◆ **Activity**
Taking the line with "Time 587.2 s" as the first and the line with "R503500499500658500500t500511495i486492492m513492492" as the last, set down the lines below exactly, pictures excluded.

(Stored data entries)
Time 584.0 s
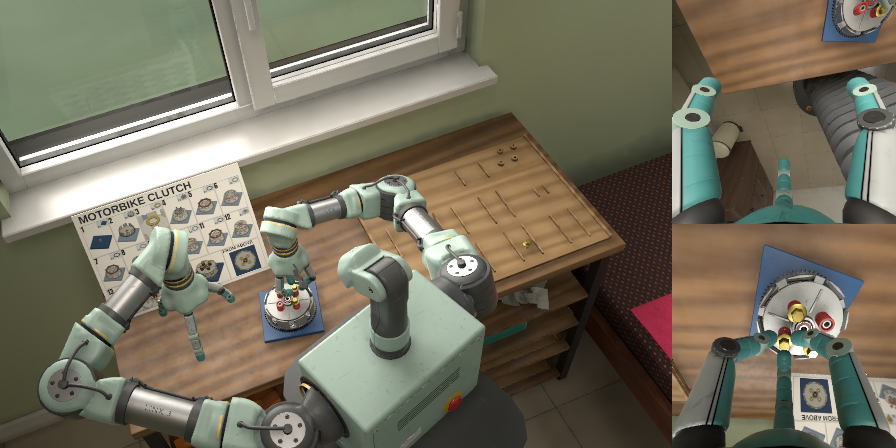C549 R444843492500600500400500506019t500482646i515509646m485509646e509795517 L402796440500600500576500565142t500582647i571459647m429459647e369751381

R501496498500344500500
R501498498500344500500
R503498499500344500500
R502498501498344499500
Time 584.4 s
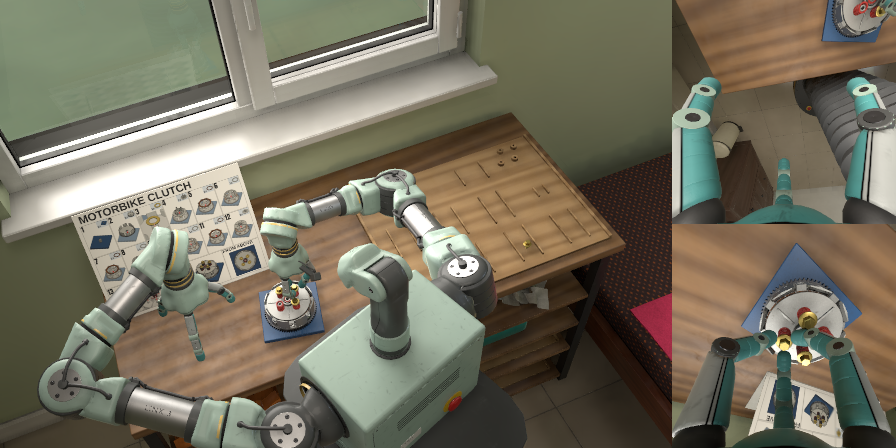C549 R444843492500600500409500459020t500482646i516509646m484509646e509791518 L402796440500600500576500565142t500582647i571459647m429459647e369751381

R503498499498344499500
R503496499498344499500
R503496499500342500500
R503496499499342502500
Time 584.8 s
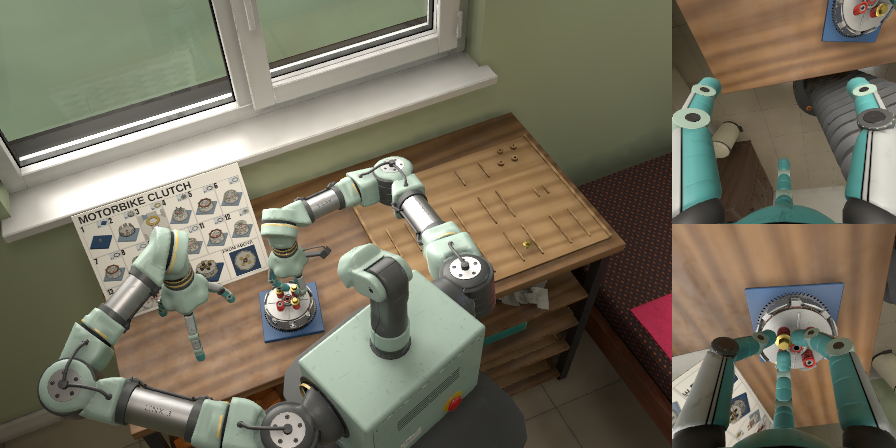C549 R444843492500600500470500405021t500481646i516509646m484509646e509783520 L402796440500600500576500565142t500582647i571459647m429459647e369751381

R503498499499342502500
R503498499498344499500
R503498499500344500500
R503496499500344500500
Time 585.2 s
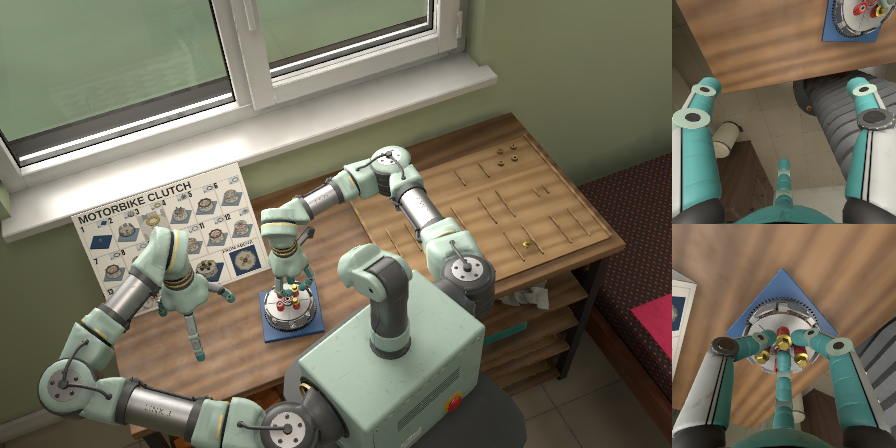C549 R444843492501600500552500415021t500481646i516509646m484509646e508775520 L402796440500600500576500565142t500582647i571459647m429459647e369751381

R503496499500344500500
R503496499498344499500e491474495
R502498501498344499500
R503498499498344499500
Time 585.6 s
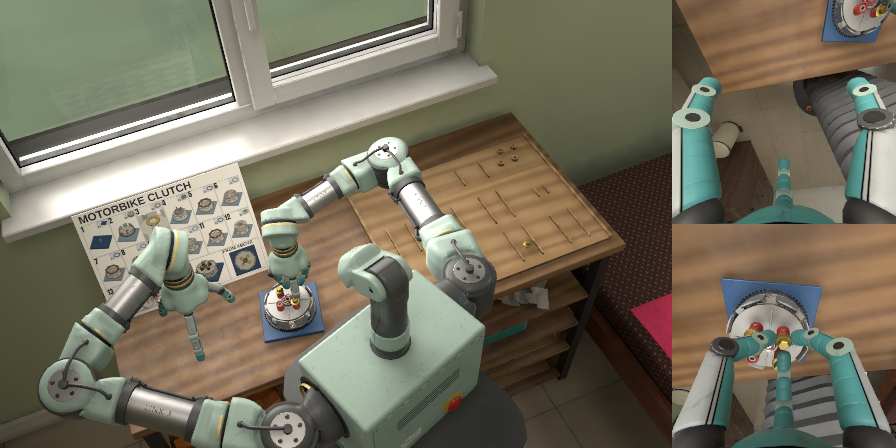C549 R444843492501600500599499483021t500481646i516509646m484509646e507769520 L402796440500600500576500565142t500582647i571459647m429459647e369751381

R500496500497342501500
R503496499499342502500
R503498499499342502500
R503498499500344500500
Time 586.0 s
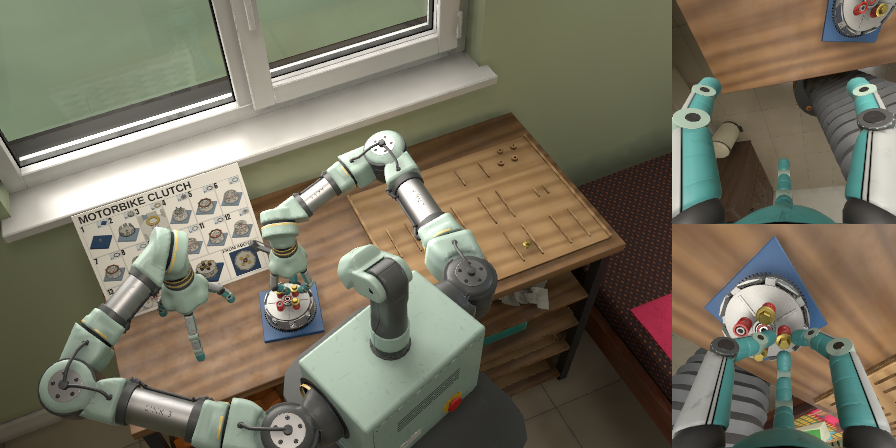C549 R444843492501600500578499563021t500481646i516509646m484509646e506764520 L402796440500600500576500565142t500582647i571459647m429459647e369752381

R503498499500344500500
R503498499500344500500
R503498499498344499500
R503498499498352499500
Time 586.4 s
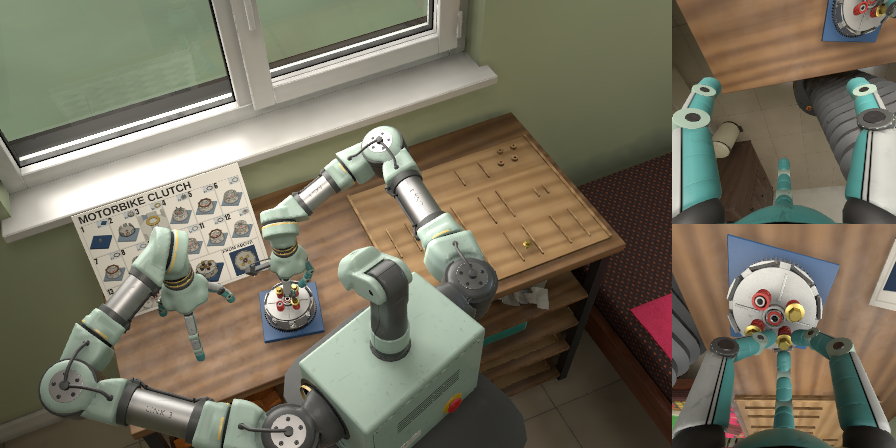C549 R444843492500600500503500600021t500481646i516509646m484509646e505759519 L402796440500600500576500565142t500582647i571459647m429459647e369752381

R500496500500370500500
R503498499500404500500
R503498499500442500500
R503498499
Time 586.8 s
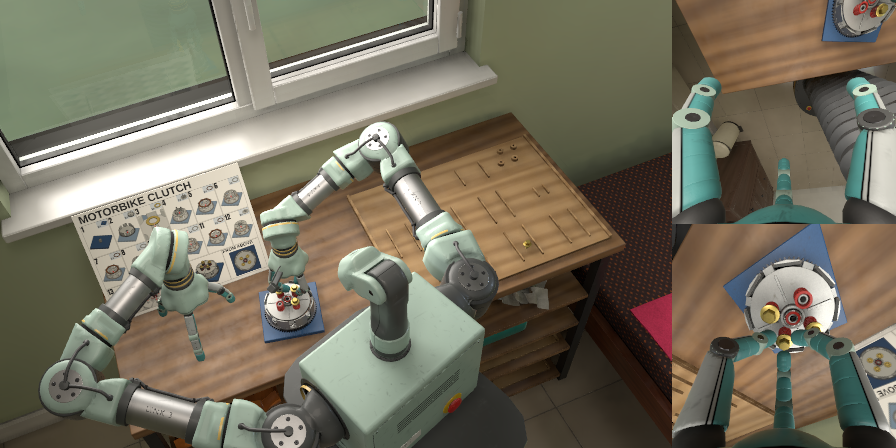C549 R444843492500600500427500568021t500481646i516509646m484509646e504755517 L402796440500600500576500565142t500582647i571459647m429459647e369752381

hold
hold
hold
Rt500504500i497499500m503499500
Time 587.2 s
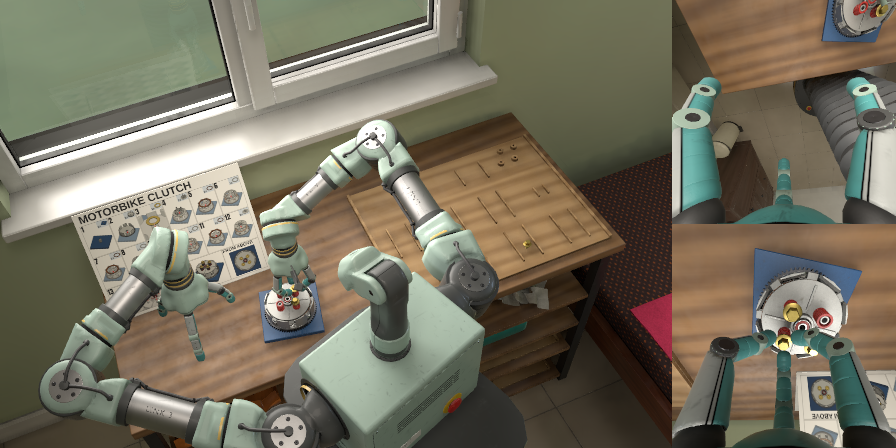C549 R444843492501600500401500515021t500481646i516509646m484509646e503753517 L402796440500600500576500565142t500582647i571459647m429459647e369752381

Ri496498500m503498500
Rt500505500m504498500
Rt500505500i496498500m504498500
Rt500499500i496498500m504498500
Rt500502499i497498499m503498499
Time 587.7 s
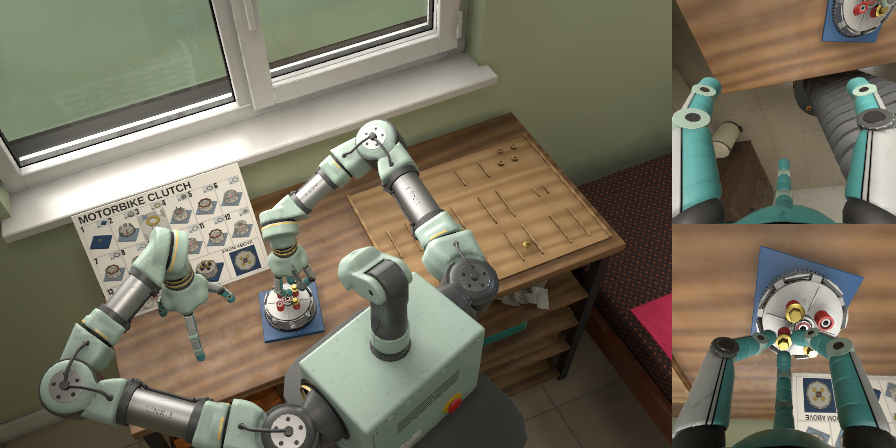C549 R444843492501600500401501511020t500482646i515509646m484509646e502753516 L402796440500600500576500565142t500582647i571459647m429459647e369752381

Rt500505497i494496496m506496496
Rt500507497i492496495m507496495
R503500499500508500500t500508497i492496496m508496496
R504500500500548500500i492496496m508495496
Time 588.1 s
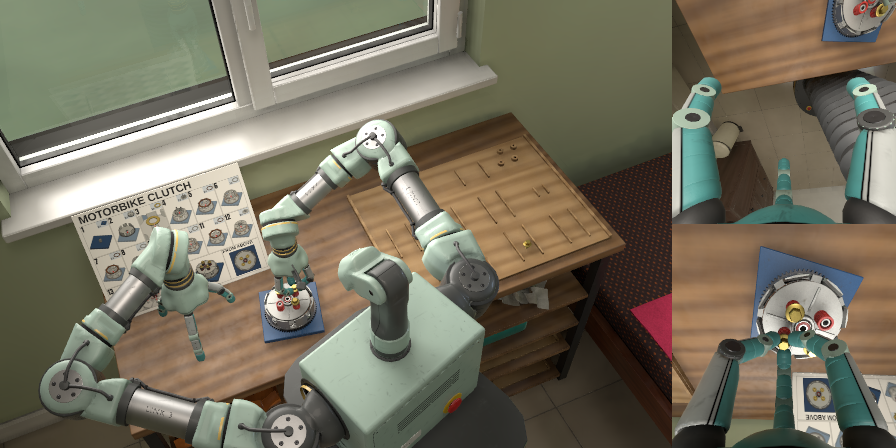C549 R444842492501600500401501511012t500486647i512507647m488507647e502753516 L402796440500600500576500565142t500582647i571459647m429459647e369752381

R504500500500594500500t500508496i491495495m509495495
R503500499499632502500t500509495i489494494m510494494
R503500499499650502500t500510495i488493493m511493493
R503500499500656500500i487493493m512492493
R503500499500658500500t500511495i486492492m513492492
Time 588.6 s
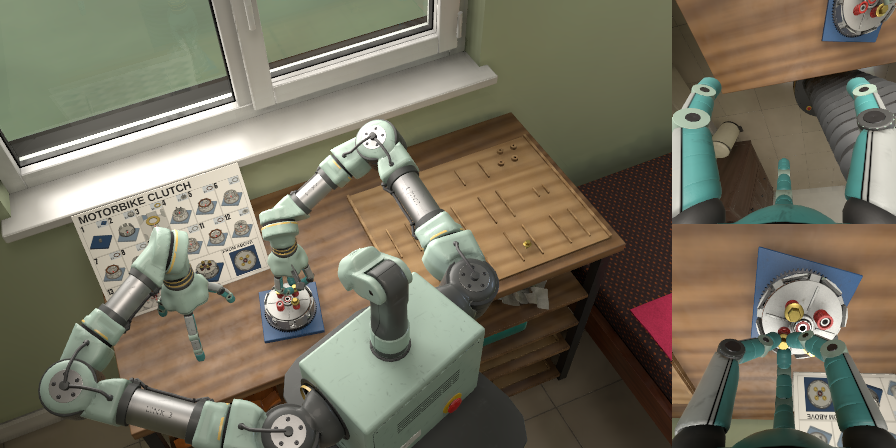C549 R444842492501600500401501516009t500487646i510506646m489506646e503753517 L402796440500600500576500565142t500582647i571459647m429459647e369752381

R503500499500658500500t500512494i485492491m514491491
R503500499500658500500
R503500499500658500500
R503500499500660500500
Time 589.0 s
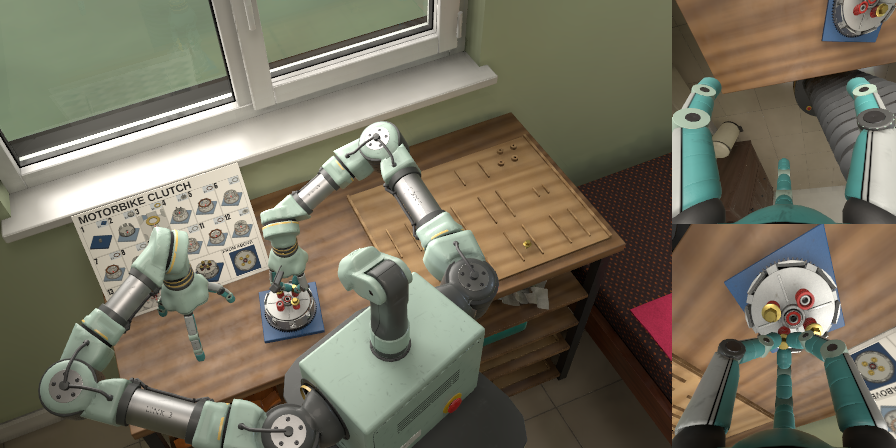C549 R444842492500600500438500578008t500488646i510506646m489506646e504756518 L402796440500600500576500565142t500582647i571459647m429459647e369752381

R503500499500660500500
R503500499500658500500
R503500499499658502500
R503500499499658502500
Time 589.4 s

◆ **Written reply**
Time 587.2 s
C549 R444843492501600500401500515021t500481646i516509646m484509646e503753517 L402796440500600500576500565142t500582647i571459647m429459647e369752381

Ri496498500m503498500
Rt500505500m504498500
Rt500505500i496498500m504498500
Rt500499500i496498500m504498500
Rt500502499i497498499m503498499
Time 587.7 s
C549 R444843492501600500401501511020t500482646i515509646m484509646e502753516 L402796440500600500576500565142t500582647i571459647m429459647e369752381

Rt500505497i494496496m506496496
Rt500507497i492496495m507496495
R503500499500508500500t500508497i492496496m508496496
R504500500500548500500i492496496m508495496
Time 588.1 s
C549 R444842492501600500401501511012t500486647i512507647m488507647e502753516 L402796440500600500576500565142t500582647i571459647m429459647e369752381

R504500500500594500500t500508496i491495495m509495495
R503500499499632502500t500509495i489494494m510494494
R503500499499650502500t500510495i488493493m511493493
R503500499500656500500i487493493m512492493
R503500499500658500500t500511495i486492492m513492492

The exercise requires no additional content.